Society of Consumer Affairs Professionals in Business
- Formation: 1973; 53 years ago
- Headquarters: Virginia, United States
- Region served: USA and Canada
- Website: http://www.socap.org

= Society of Consumer Affairs Professionals in Business =

Trade organization

The "Society of Consumer Affairs Professionals in Business", also known as SOCAP International, is a trade organization which represents the profession of customer care across all industries. It was founded in 1973.

SOCAP "Society of Consumer Affairs Professionals") is a non-profit trade association, governed by a board of directors and a set of bylaws. SOCAP exists to provide members with a resource for industry education and networking among colleagues.

SOCAP conducts two annual symposiums featuring nationally known speakers and authors, virtual and in-person community meetings, educational workshops and other member exchanges.

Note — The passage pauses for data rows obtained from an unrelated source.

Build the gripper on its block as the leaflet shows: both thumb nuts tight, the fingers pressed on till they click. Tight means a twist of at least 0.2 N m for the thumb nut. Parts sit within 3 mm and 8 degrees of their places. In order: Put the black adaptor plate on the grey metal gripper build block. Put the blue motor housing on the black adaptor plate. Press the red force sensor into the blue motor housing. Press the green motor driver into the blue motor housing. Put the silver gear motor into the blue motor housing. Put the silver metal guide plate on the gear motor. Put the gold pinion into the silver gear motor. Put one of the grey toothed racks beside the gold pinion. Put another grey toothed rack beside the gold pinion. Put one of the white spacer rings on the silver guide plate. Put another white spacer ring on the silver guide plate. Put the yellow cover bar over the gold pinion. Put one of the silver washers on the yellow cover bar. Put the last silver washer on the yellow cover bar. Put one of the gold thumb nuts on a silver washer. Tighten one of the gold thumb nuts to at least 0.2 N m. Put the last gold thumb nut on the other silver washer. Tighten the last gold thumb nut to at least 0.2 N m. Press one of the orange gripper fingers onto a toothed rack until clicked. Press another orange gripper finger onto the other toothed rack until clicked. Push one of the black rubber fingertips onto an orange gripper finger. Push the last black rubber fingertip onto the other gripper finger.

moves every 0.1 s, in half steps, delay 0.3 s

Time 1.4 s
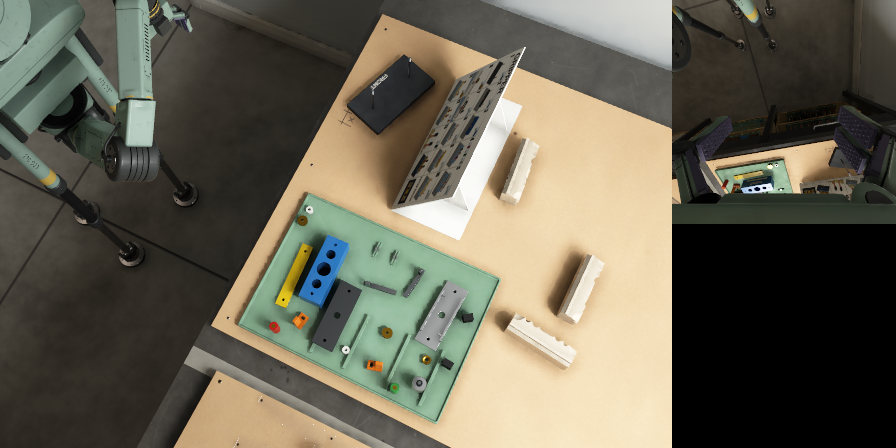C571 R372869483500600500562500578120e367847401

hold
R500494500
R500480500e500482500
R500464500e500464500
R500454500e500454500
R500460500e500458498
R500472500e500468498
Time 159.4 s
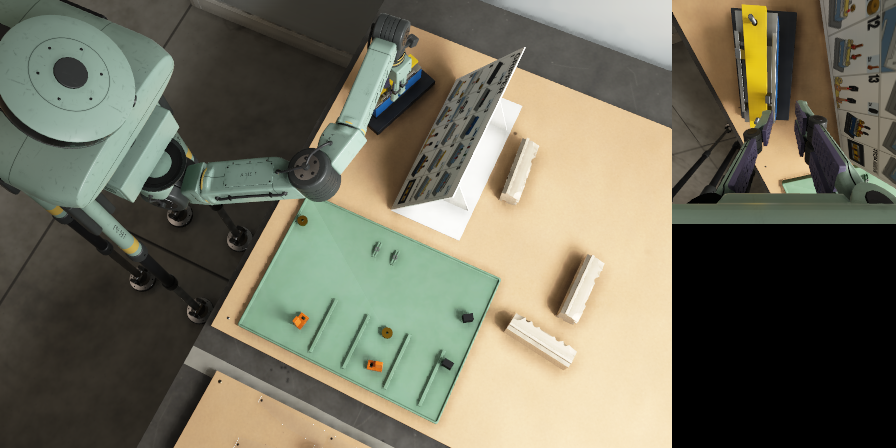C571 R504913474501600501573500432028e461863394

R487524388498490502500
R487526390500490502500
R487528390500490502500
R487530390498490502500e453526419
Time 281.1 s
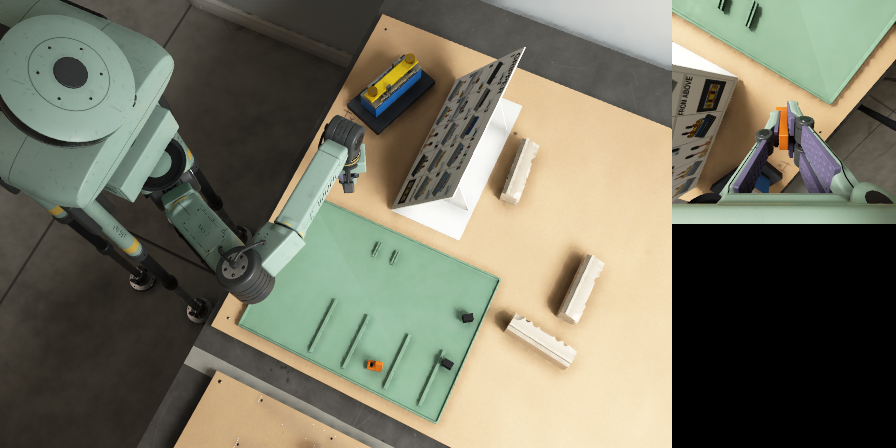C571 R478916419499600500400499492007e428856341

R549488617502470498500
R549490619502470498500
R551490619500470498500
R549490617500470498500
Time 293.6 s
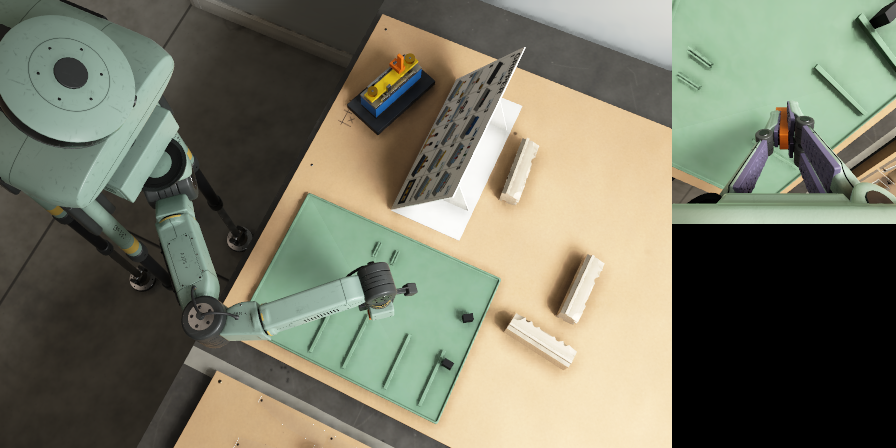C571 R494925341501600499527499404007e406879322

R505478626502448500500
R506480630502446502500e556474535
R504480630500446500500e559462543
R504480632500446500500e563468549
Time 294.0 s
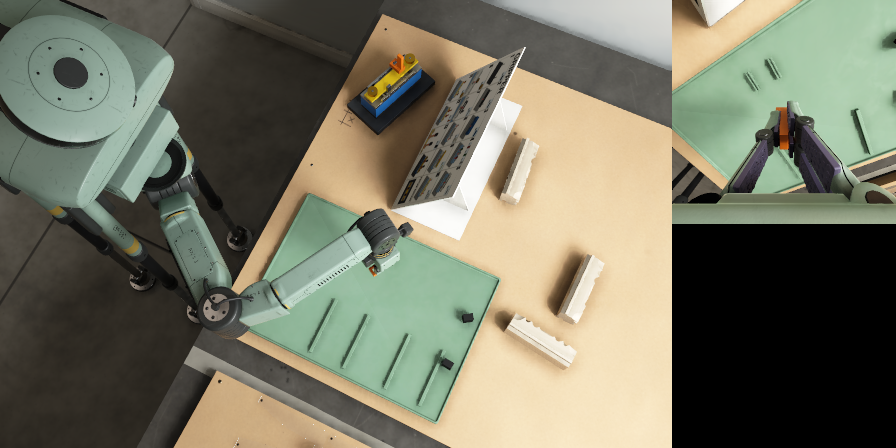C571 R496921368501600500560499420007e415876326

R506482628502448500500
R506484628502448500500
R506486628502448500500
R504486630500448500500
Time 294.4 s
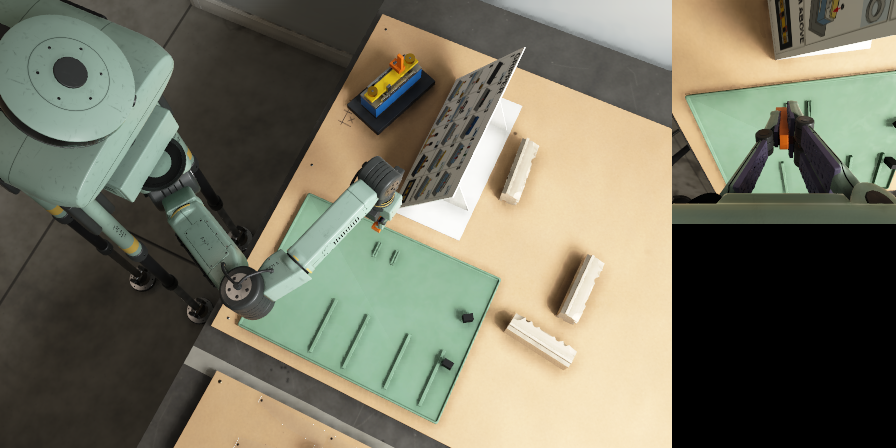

Timely Topics is a virtual monthly discussion on the latest issues. Tech Tuesday is a virtual technology expo where technology partners can demonstrate their products. Business Partner Spotlights are a forum for service partners to demonstrate their expertise. The Industry Communities for Auto, Retail, Consumer Packaged Goods, and Healthcare provide forums for members to engage in learning and discussions focused on the unique issues and best practices within their respective industries. Group bulletin boards enable quick and direct communication between members. Four Regional Communities offer virtual and in-person events, providing members with local networking opportunities and education from expert speakers.

A business partner directory is now available to connect members with technology and service partners in the customer care industry. Marie Shubin serves as the current CEO of SOCAP, while Jon Cox from the Wellness Pet Company holds the position of chairman of the board.